Boundaries of hyperbolic and simply parabolic Baker domains

TL;DR

This paper investigates the boundary dynamics of certain Baker domains in transcendental maps, revealing non-ergodic behavior, boundary points with non-converging orbits, and conditions for periodic points on the boundary.

Contribution

It provides new insights into the boundary behavior of non-univalent Baker domains, including properties of the boundary map and existence of boundary periodic points.

Findings

Proves non-ergodicity and non-recurrence of boundary maps.

Identifies boundary points with orbits not converging to infinity.

Establishes conditions for the existence of boundary periodic points.

Abstract

We study the boundaries of non-univalent simply connected Baker domains of transcendental maps (both entire and meromorphic), of hyperbolic and simply parabolic type.

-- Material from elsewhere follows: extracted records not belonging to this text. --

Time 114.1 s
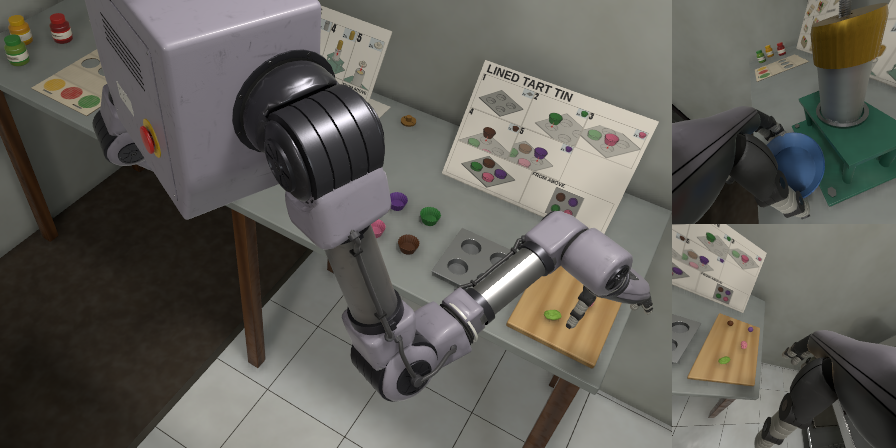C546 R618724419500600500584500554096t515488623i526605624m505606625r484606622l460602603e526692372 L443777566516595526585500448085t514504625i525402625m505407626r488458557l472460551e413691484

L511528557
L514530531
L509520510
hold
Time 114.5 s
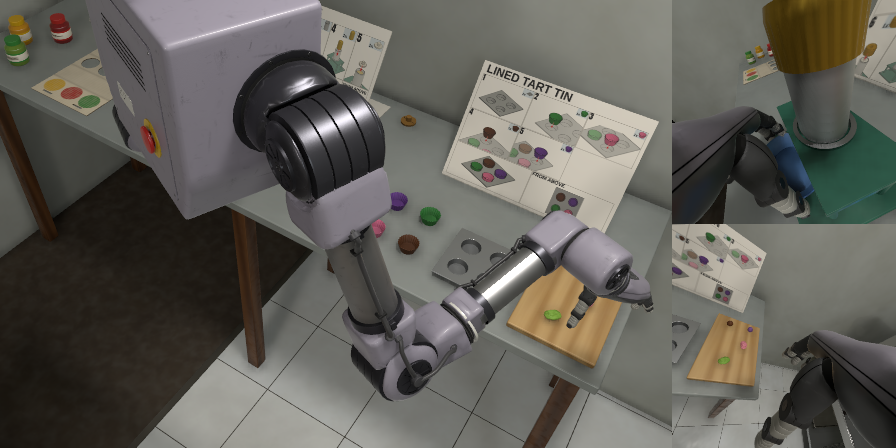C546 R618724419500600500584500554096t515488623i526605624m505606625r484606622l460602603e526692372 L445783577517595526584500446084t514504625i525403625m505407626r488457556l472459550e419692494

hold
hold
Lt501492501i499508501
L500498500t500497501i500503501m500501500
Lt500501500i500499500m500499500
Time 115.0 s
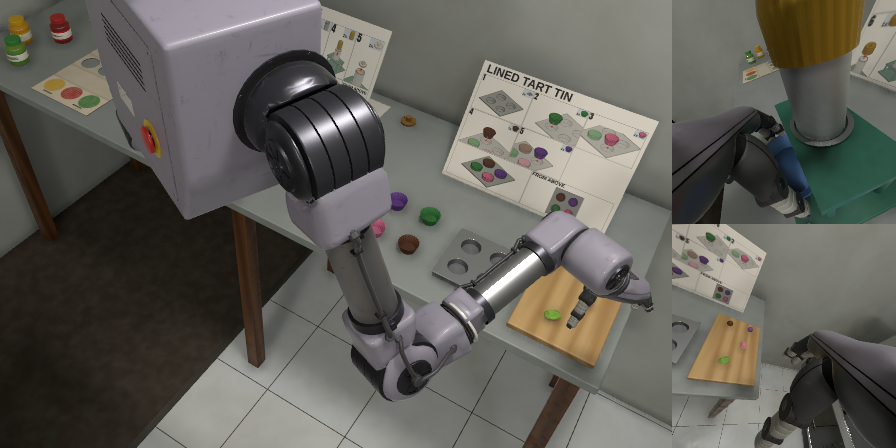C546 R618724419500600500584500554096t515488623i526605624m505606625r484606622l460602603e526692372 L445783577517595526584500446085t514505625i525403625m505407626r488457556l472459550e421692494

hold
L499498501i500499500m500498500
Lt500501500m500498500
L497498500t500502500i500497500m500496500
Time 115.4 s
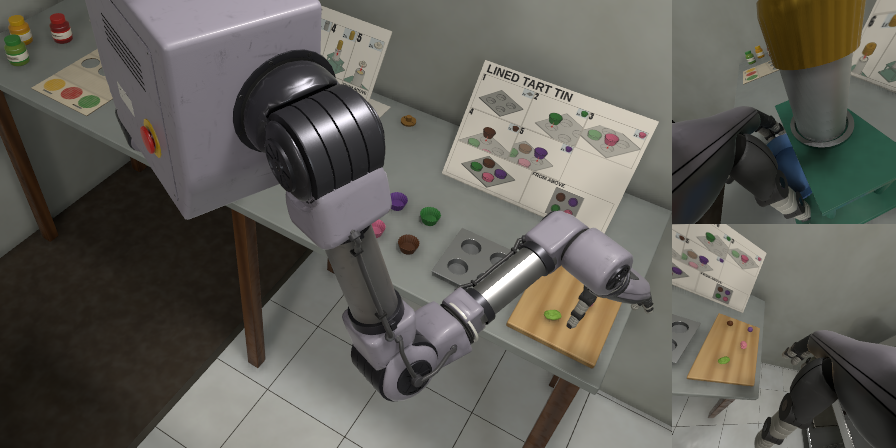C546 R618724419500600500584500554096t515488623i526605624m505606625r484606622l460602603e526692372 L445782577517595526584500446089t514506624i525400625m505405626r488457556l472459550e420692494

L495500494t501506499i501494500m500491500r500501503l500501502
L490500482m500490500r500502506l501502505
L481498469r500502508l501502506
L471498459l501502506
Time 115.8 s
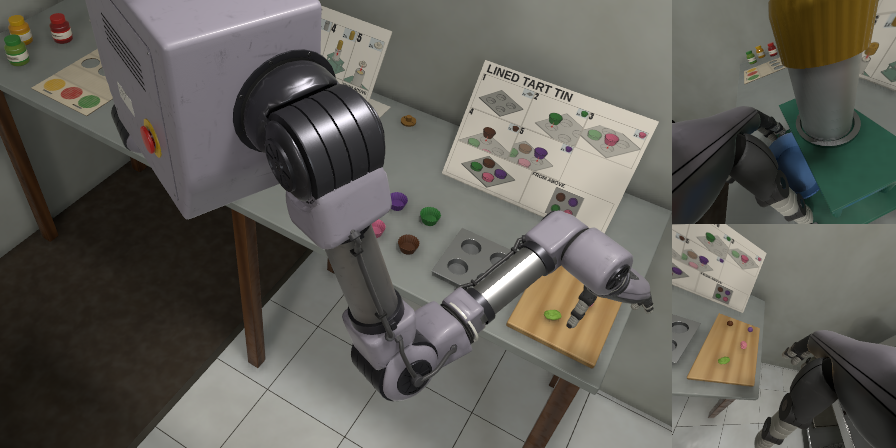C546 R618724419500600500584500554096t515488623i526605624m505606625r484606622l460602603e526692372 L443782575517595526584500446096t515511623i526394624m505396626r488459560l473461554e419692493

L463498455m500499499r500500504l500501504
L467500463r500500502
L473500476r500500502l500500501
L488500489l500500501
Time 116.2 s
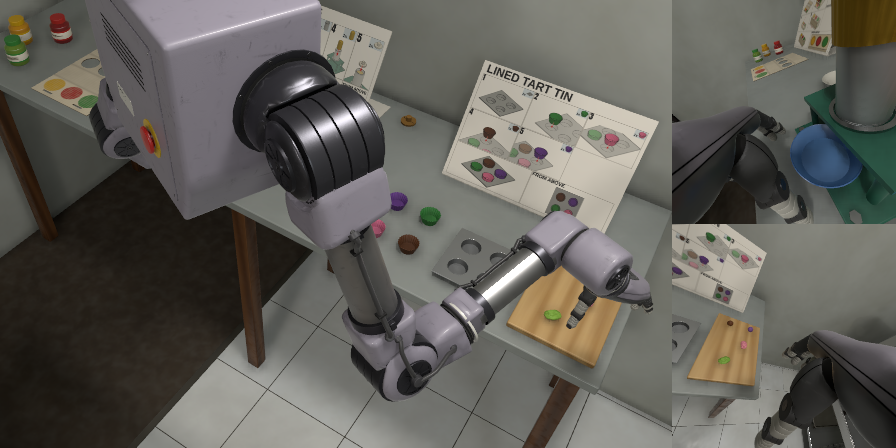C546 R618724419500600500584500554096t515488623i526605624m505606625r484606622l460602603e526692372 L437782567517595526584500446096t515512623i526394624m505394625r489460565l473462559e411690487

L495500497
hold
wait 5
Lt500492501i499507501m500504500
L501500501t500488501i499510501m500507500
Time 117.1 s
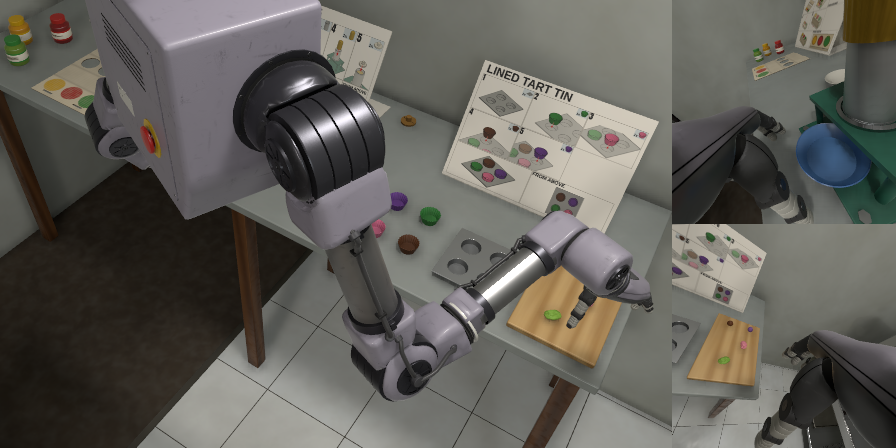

We prove non-ergodicity and non-recurrence for the boundary map, and additional properties concerning the Julia set and the set of singularities of the associated inner function, and the topology and the dynamics on the boundary of the Baker domain. In particular, we prove the existence of points on the boundary whose orbit does not converge to infinity through the dynamical access, in the sense of Carath\'eodory. Finally, under mild conditions on the postsingular set, we prove the existence of periodic points on the boundary of such Baker domains.